只听她唤一句“阿霍哥哥”,霍阳羡便觉心已飘到九霄云外……他哑声说:“抱紧我。”不理乱散的沙发,他长臂一横,盖住了她的白玉脖颈,生怕她着凉似的,将怀里害羞的乔乔抱紧,朝着卧室走去。
这样的感觉,乔映雪很久没有感受过,不论是柔情还是旁的,都如双倍加注的赌局,让人沉迷其中。
原本黄昏下的客厅似莫奈陛下热烈盛放的春日花园,而入了卧室后,拉紧的窗帘,似将夜幕锁住,相拥,闭眼,便拥有漫天星辰。
月似吴钩,在星海里穿梭。
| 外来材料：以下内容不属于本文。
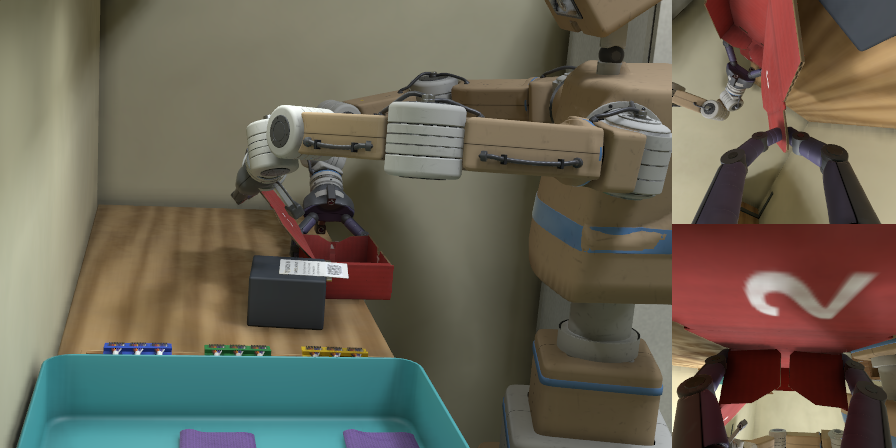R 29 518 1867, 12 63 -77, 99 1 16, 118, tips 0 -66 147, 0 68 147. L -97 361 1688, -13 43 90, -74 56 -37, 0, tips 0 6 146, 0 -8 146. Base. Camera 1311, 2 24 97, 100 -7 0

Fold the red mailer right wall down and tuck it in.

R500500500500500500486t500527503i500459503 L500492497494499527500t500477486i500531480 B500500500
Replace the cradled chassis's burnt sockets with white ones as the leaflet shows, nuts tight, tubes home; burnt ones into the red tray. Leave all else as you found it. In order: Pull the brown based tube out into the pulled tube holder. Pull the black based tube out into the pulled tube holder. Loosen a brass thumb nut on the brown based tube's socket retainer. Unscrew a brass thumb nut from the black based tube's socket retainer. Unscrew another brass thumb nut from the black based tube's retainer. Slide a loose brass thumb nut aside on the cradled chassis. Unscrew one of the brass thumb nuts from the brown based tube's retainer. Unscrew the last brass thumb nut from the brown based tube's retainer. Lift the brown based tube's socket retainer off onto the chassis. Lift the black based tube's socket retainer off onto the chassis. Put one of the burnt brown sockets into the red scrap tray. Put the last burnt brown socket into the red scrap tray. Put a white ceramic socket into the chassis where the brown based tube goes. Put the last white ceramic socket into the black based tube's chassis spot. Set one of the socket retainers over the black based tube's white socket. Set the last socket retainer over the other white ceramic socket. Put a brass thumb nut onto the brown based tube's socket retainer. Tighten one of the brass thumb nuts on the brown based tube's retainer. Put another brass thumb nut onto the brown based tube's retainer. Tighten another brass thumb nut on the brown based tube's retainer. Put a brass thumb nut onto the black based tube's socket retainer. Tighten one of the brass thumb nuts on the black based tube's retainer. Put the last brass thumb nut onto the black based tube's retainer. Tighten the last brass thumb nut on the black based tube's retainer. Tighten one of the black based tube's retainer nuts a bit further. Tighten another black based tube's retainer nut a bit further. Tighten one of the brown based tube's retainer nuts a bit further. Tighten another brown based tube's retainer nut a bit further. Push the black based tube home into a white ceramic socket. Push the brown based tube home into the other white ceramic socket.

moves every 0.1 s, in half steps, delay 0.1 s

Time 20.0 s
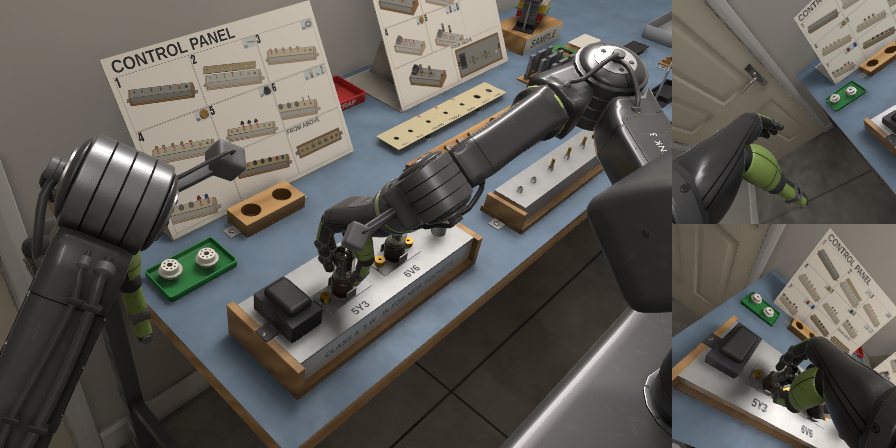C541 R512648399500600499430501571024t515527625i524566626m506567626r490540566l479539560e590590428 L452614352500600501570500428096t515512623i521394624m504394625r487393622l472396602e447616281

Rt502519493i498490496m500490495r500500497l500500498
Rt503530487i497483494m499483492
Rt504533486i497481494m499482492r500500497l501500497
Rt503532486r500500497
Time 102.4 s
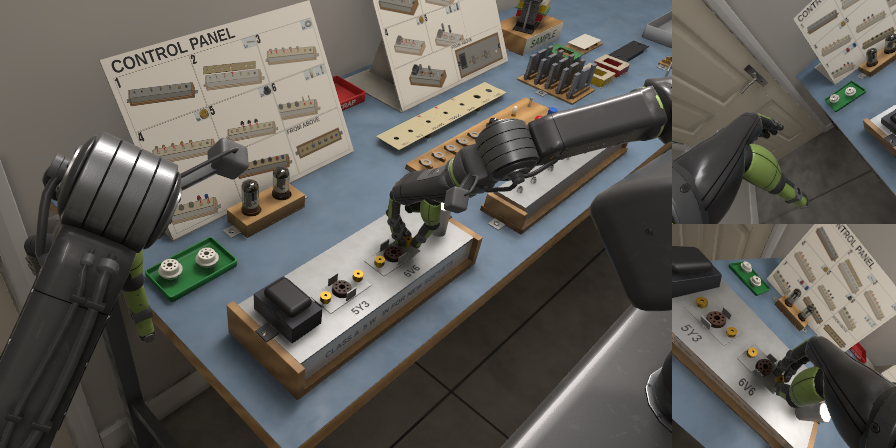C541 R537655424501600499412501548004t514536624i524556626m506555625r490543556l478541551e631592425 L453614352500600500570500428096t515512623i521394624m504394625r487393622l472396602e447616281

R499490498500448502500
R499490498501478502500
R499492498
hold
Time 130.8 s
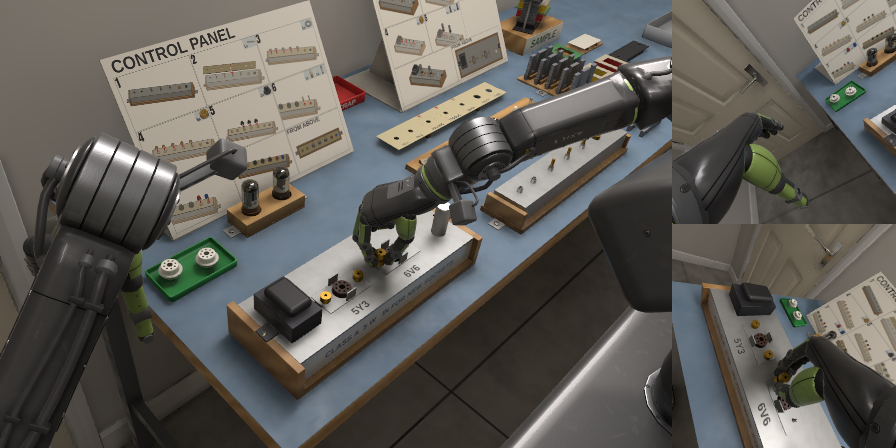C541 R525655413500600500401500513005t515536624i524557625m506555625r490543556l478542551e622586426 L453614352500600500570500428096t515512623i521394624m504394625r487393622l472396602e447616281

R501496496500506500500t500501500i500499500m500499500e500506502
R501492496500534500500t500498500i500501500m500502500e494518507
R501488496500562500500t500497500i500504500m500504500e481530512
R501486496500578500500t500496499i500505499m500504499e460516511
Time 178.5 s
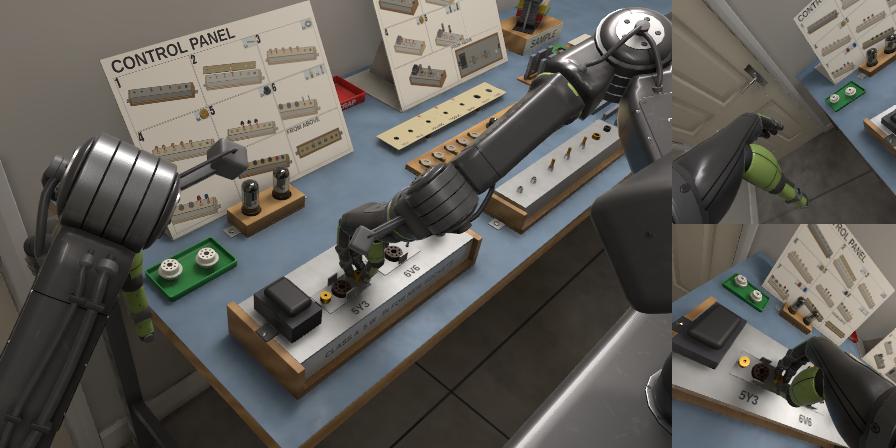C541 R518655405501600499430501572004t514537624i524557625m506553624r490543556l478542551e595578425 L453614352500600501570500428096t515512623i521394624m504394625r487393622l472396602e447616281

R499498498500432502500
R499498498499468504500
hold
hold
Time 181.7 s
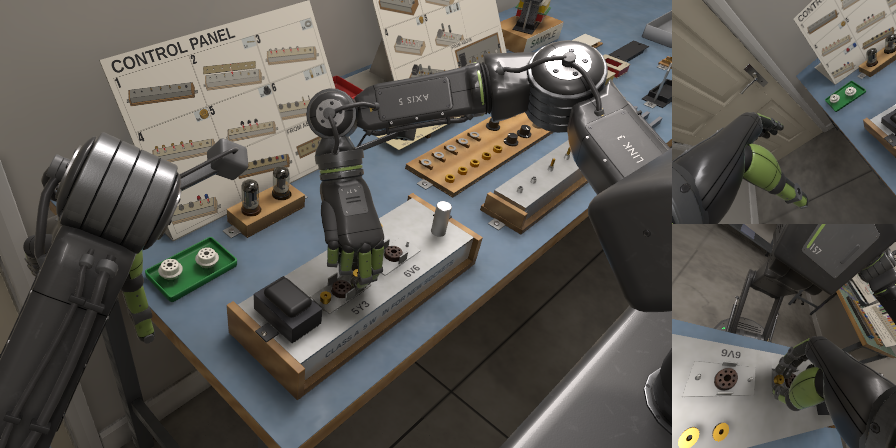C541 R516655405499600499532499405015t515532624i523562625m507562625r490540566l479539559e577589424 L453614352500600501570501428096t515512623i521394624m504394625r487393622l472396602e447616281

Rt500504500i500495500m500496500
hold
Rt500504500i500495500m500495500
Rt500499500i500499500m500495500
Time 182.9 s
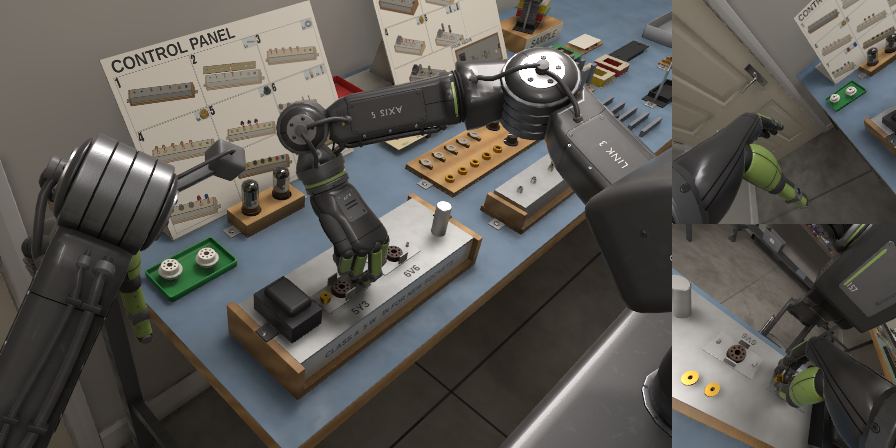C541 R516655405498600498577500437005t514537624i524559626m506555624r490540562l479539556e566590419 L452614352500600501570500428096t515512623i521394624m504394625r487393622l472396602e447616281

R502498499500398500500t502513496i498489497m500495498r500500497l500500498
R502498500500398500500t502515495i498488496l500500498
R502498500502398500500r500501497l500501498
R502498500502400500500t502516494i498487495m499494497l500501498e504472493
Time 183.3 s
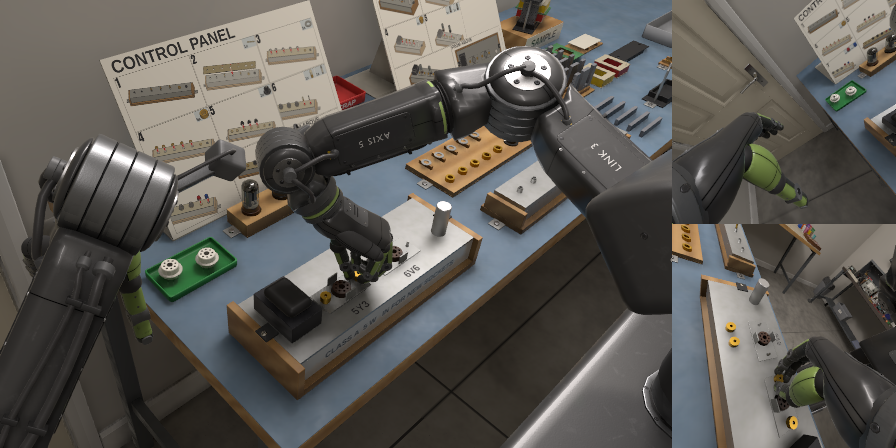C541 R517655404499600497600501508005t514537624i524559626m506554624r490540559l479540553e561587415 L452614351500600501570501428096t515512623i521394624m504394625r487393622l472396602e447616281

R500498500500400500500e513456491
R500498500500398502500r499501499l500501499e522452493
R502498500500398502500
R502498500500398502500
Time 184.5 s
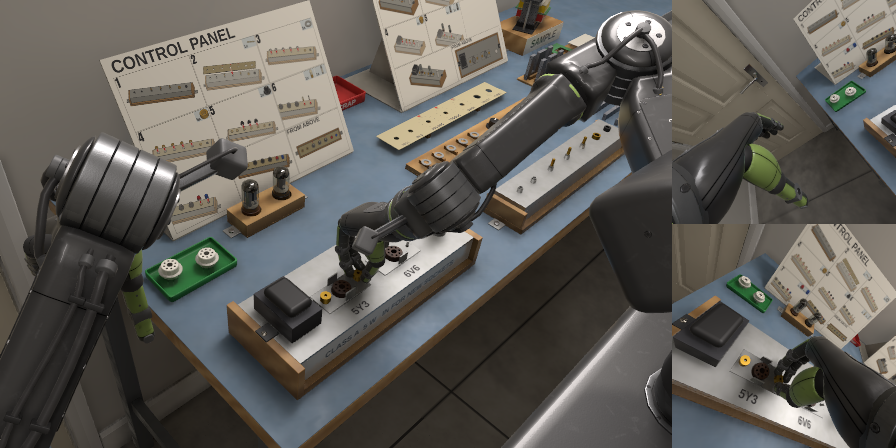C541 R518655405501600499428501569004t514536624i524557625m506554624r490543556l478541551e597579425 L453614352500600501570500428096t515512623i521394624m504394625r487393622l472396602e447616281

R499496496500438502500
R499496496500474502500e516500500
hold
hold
星星一闪一躲,两相交映,闭眼便是璀璨星河……
乔映雪醒来时,已是半夜,蚕丝被下,有人抱着自己的肩膀,从背后紧紧地拥着她。拥抱,倒是,很暖和。肌肤相亲的温暖,远比任何睡衣都来得舒适。她嘴角微微一笑,去推开他。
“去哪?”霍阳羡并没有睡着,咬着她的耳朵,“不许跑。”
乔映雪觉得身上黏腻的很,“我去洗澡。”
“一起。”霍阳羡起身,从被子里将他的白山茶花捞了起来,横抱着去了浴室。
花洒如雨,淅淅沥沥的水声传来,乔映雪站在花洒下嗔怒,“骗子。”
水下,霍阳羡吻着她的脖颈,痴痴地“嗯”了一声。
“那日在福州,酒后我们根本没有乱……”乔映雪将那字吞了,又说:“你骗我,那夜里我们之间根本没有发生关系。”
“嗯,你怎么知道的?”霍阳羡闭着眼睛,一字字吐在她耳边,整个人仍在缱绻着她的温柔,蚕食着她的理智。
他明知故问。眼下她身上的感触,是那日过后根本没有的。“感觉到的。”
“看来还不累。”
“嗯……霍阳羡你干嘛?”乔映雪身子腾空,被抱起来,冰凉的大理石砖,好凉。而后,花洒的热水落了下来,一股暖流袭来,将她笼罩……
爱恨风月事的深潭里,关于感情的事,没谁能说出道理来。她此刻只想拥有他,可以瞬间丧失所有的理智和束缚。过往,可以放一放,若是不想,活在当下,是不是,也可以?